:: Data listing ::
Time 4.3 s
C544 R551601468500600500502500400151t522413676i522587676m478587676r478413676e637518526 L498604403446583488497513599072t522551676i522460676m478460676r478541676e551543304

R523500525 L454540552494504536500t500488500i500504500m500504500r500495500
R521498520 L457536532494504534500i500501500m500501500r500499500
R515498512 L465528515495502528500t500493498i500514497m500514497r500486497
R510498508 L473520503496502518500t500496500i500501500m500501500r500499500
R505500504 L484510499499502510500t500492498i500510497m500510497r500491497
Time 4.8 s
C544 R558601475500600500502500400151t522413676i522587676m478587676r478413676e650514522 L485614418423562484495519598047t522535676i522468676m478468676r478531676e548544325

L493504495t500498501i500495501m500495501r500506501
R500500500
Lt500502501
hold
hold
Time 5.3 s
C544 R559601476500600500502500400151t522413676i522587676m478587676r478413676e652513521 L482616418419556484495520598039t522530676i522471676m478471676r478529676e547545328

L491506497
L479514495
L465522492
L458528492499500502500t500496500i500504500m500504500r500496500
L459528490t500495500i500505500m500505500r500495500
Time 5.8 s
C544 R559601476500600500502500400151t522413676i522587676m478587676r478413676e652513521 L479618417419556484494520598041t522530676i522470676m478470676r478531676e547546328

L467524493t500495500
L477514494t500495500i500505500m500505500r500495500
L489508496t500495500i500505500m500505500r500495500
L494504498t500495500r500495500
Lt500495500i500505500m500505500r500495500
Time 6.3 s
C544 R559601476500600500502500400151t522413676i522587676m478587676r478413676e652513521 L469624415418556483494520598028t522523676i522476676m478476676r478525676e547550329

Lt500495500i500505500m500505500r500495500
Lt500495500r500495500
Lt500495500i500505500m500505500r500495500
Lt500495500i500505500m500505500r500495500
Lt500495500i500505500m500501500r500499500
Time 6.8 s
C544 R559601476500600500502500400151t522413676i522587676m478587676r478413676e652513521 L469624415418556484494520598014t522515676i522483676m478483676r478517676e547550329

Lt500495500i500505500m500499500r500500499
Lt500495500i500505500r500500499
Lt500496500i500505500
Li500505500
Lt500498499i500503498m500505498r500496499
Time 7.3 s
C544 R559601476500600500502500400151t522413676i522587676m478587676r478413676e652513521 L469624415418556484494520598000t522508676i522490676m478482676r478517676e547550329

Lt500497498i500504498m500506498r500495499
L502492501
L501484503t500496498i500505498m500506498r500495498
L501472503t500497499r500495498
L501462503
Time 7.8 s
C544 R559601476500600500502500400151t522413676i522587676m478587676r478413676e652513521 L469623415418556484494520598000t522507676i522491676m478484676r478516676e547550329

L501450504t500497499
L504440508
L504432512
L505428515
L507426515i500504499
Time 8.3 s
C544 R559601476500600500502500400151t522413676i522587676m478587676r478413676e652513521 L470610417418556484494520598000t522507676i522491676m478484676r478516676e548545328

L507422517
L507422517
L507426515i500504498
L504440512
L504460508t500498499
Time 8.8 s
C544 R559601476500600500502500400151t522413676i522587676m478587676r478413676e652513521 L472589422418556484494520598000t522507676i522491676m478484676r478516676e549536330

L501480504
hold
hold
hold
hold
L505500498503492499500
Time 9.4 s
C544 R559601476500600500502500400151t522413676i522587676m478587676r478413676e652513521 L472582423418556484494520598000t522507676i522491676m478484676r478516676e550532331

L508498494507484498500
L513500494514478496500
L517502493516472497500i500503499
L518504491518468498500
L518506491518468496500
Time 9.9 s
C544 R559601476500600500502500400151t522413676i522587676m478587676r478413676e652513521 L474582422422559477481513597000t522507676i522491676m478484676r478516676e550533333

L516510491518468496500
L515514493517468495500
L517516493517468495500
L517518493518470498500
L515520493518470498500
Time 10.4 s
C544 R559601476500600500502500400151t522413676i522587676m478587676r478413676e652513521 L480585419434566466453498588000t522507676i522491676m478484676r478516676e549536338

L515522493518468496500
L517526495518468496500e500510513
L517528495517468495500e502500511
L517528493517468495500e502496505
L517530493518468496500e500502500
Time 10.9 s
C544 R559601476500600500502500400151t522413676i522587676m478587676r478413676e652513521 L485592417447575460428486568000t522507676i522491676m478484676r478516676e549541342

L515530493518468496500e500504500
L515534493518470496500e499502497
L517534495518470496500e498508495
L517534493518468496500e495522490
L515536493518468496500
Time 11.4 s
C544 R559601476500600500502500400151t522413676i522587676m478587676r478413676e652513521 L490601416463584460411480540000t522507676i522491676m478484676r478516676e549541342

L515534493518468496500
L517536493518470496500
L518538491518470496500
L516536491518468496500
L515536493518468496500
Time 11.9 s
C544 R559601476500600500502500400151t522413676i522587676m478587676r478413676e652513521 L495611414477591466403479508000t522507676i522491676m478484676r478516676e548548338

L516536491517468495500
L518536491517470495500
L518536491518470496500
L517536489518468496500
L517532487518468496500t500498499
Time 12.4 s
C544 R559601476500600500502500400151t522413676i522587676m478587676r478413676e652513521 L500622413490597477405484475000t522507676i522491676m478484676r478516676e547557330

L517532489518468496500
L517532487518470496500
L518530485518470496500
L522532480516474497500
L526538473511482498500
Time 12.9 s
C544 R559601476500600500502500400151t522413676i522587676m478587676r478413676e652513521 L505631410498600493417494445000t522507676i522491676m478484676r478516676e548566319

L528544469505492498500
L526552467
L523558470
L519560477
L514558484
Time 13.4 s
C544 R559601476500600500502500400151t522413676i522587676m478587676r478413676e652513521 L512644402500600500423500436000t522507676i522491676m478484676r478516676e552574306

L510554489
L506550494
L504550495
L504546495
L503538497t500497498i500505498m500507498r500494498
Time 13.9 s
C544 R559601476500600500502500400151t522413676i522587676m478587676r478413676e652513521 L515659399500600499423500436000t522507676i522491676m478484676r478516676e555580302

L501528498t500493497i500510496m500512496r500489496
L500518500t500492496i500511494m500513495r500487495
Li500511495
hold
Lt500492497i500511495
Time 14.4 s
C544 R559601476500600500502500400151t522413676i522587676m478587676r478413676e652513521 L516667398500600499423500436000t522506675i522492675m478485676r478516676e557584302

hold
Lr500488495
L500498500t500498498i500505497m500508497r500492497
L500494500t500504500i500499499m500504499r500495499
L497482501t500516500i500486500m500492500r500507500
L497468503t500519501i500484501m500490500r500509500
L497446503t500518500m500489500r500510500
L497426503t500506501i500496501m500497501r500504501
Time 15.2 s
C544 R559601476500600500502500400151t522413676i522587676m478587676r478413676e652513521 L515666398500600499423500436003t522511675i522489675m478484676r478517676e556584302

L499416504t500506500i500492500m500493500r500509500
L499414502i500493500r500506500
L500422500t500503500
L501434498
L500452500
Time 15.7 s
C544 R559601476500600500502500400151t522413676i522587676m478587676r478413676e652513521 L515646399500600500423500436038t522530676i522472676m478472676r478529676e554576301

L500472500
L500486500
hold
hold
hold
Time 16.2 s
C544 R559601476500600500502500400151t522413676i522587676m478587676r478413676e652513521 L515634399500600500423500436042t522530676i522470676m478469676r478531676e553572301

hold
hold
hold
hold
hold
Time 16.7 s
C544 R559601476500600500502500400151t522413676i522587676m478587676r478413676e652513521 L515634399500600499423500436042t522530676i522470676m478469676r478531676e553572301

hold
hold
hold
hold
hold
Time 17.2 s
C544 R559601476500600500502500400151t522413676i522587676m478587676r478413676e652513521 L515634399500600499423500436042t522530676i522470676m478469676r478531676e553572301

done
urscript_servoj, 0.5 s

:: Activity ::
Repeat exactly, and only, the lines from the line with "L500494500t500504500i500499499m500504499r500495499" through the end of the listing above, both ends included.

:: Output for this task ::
L500494500t500504500i500499499m500504499r500495499
L497482501t500516500i500486500m500492500r500507500
L497468503t500519501i500484501m500490500r500509500
L497446503t500518500m500489500r500510500
L497426503t500506501i500496501m500497501r500504501
Time 15.2 s
C544 R559601476500600500502500400151t522413676i522587676m478587676r478413676e652513521 L515666398500600499423500436003t522511675i522489675m478484676r478517676e556584302

L499416504t500506500i500492500m500493500r500509500
L499414502i500493500r500506500
L500422500t500503500
L501434498
L500452500
Time 15.7 s
C544 R559601476500600500502500400151t522413676i522587676m478587676r478413676e652513521 L515646399500600500423500436038t522530676i522472676m478472676r478529676e554576301

L500472500
L500486500
hold
hold
hold
Time 16.2 s
C544 R559601476500600500502500400151t522413676i522587676m478587676r478413676e652513521 L515634399500600500423500436042t522530676i522470676m478469676r478531676e553572301

hold
hold
hold
hold
hold
Time 16.7 s
C544 R559601476500600500502500400151t522413676i522587676m478587676r478413676e652513521 L515634399500600499423500436042t522530676i522470676m478469676r478531676e553572301

hold
hold
hold
hold
hold
Time 17.2 s
C544 R559601476500600500502500400151t522413676i522587676m478587676r478413676e652513521 L515634399500600499423500436042t522530676i522470676m478469676r478531676e553572301

done
urscript_servoj, 0.5 s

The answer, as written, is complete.